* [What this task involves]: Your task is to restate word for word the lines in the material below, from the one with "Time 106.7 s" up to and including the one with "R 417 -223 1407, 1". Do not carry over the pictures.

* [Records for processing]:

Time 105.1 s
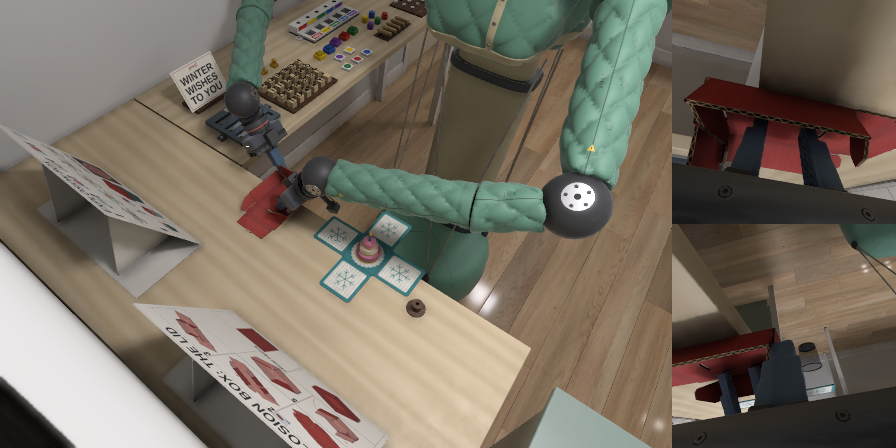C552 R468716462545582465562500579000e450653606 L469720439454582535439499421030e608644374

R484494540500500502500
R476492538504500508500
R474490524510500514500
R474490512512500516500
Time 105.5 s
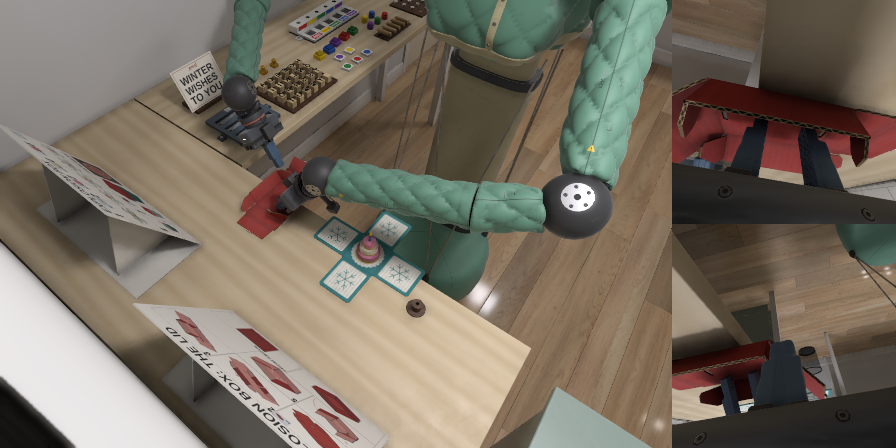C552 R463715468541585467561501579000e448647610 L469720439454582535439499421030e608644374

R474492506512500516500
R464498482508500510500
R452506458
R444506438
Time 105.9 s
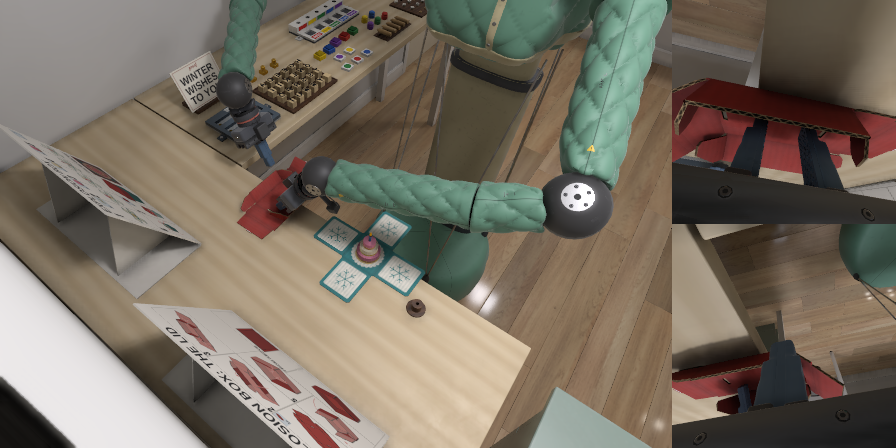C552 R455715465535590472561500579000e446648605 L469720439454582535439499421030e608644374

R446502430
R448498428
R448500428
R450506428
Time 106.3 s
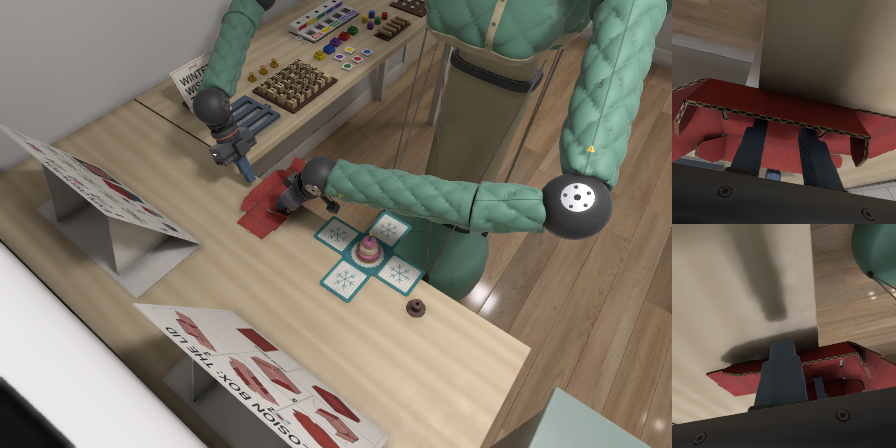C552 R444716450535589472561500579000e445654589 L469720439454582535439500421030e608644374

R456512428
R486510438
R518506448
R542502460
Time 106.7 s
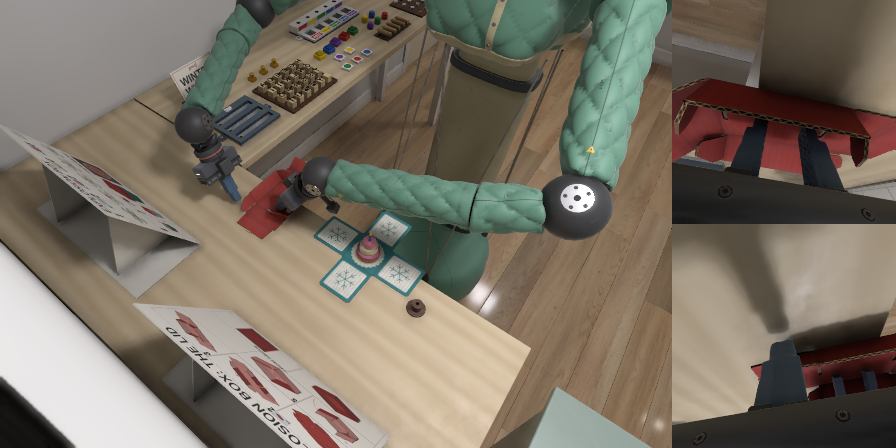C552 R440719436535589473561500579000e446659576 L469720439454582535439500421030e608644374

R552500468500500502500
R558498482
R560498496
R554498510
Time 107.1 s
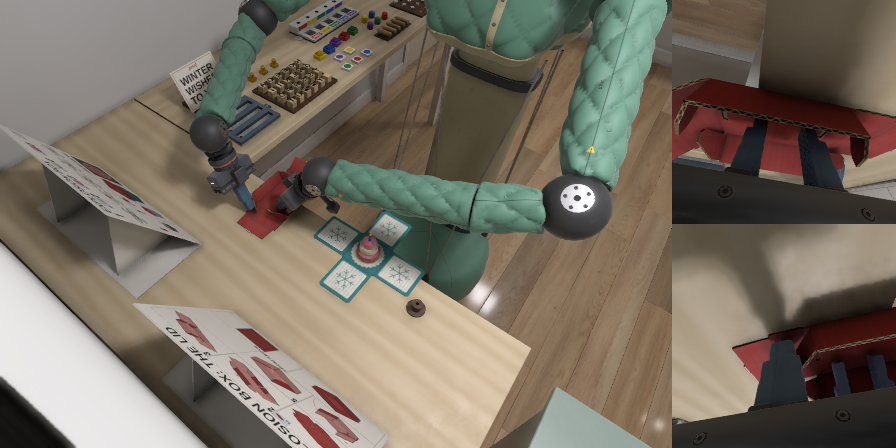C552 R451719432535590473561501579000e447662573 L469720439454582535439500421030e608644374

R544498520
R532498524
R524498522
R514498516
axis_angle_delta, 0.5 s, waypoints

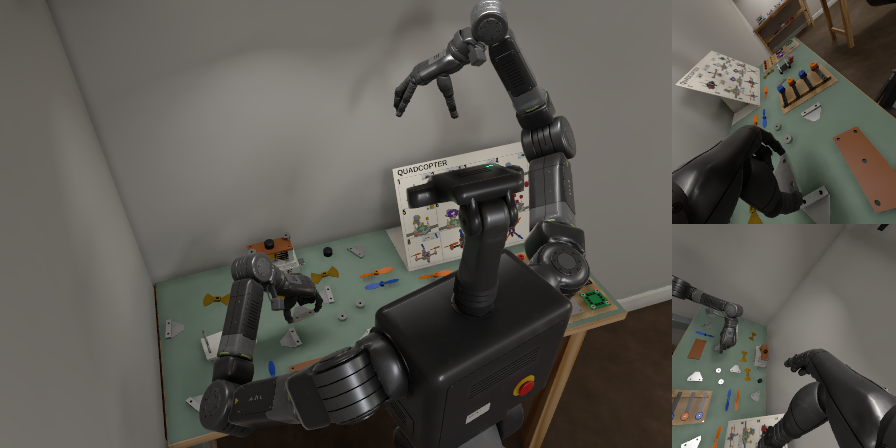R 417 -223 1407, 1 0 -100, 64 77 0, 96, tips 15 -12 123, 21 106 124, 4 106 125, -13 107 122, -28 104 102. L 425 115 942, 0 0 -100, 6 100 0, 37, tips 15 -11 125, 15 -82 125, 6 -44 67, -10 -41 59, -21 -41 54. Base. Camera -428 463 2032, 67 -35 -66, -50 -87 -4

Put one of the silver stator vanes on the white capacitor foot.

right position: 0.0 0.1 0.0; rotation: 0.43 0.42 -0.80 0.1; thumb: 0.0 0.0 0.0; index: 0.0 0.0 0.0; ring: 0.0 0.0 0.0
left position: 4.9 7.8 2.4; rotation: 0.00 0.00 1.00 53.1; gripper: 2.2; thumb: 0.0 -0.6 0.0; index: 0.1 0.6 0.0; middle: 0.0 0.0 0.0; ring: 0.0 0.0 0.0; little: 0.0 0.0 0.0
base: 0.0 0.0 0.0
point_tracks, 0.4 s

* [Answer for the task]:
Time 106.7 s
C552 R440719436535589473561500579000e446659576 L469720439454582535439500421030e608644374

R552500468500500502500
R558498482
R560498496
R554498510
Time 107.1 s
C552 R451719432535590473561501579000e447662573 L469720439454582535439500421030e608644374

R544498520
R532498524
R524498522
R514498516
axis_angle_delta, 0.5 s, waypoints

R 417 -223 1407, 1 0 -100, 64 77 0, 96, tips 15 -12 123, 21 106 124, 4 106 125, -13 107 122, -28 104 102. L 425 115 942, 0 0 -100, 6 100 0, 37, tips 15 -11 125, 15 -82 125, 6 -44 67, -10 -41 59, -21 -41 54. Base. Camera -428 463 2032, 67 -35 -66, -50 -87 -4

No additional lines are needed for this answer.